To mask the use of the warped features, previous methods try to do weighted sum or concatenate the warped features and the original features for feature fusion and propagation. We compare the previous methods with our proposed method in Table 4. The results show that our proposed method is obviously better than the previous methods, which demonstrates our conjecture to the warped feature reuse.

4.3. Comparative Results on Cityscapes Dataset
4.3.1. Effectiveness of Different Network Structures

To validate the effectiveness of our DWNet, we apply different network configurations. The results are shown in Table 5. SWarp (Static Warping) denotes the original warping operation and DWarp (Dynamic Warping) denotes our proposed DWNet. The results demonstrate that our DWNet has a strong generalization ability for different network structures and can significantly improve the accuracy compared with the SWarp.

4.3.2. Comparison with State-of-the-Art

We compare our DWNet with existing methods on the Cityscapes test dataset. The results are shown in Table 6, and our DWNet can outperform the existing methods with a significant advantage.
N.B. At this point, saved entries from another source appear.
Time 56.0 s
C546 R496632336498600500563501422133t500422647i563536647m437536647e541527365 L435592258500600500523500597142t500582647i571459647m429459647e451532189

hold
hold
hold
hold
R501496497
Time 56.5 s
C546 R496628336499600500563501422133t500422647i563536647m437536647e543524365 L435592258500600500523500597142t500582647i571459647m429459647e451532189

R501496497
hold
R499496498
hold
In particular, with the PSPNet as the backbone, our method with the only fine set for the train can improve the mIoU score by 0.9%, which is superior to previous methods with both fine and coarse sets for the train, like [6, 13, 15]. And when we also utilize both fine and coarse images for the train, our method can bring a further improvement by 0.7%, which demonstrates the effectiveness of our method. Besides, we utilize the DANet as the segmentation network and the accuracy is improved to 82.1%, which shows that our method has a strong generalization for different segmentation networks.

4.3.3. Qualitative Results

The qualitative comparison is shown in Figure 4. Existing warping-based methods adopt the standard bilinear interpolation without any learnable parameters to warp the interframe features based on imprecise precomputed optical flow and produce the negative results in the highlighted regions. Compared with the existing warping-based methods, our method adopts the dynamic warping operation to achieve more precise feature alignment based on the refined optical flow and improve temporal consistency of video segmentation.
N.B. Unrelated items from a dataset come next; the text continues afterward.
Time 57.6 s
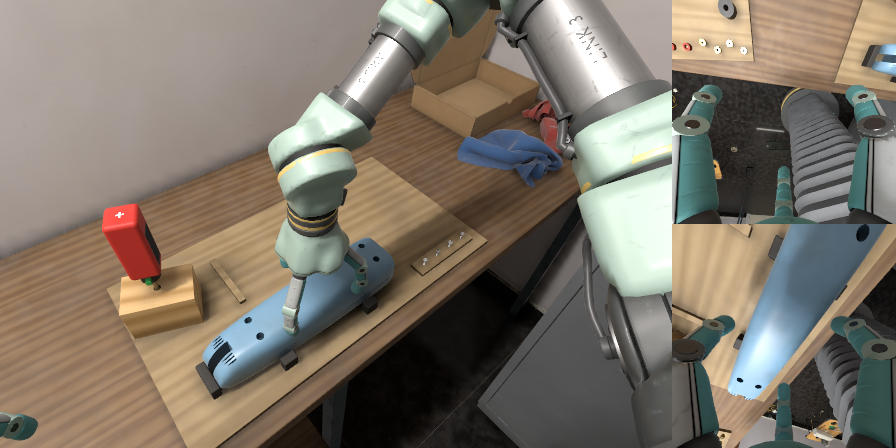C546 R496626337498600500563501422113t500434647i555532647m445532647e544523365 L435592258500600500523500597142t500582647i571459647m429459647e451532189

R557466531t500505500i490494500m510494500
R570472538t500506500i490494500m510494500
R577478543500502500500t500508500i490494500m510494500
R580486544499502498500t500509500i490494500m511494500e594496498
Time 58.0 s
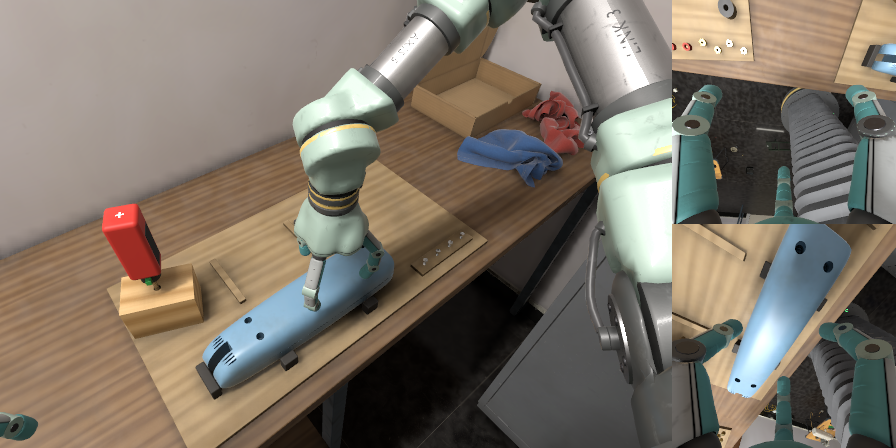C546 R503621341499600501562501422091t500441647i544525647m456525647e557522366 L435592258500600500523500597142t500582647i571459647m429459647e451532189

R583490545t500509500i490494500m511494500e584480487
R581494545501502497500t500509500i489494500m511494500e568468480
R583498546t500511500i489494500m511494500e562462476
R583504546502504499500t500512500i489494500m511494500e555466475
4.4. Comparative Results on CamVid Dataset

To evaluate the generalization of our method on different datasets, we conduct experiments on the CamVid dataset. We use the ResNet101 as the backbone with the architecture of PSPNet. The results are shown in Table 7, and our method outperforms the current state-of-the-art methods, which demonstrates the generalization for different datasets.

5. Conclusion

In this paper, we propose a novel framework named DWNet to adaptively warp the interframe features. We design the flow refinement module to optimize the optical flow and propose the flow-guide convolution to achieve adaptive feature alignment. Besides, we introduce the temporal consistency loss to explicitly supervise the warped features to guarantee the temporal consistency of video segmentation. Extensive experiments have shown that our method outperforms existing warping-based methods and achieves state-of-the-art on the Cityscapes and CamVid benchmark datasets.

Data Availability

The Cityscapes and CamVid data can be downloaded freely at https://www.cityscapes-dataset.com/file-handling/?packageID=3 and http://mi.eng.cam.ac.uk/research/projects/VideoRec/CamVid/.

Conflicts of Interest

The authors declare that they have no conflicts of interest.

Acknowledgments

This work was supported by the Fundamental Research Funds for the China Central Universities of USTB (FRF-DF-19-002), Scientific and Technological Innovation Foundation of Shunde Graduate School, USTB (BK20BE014).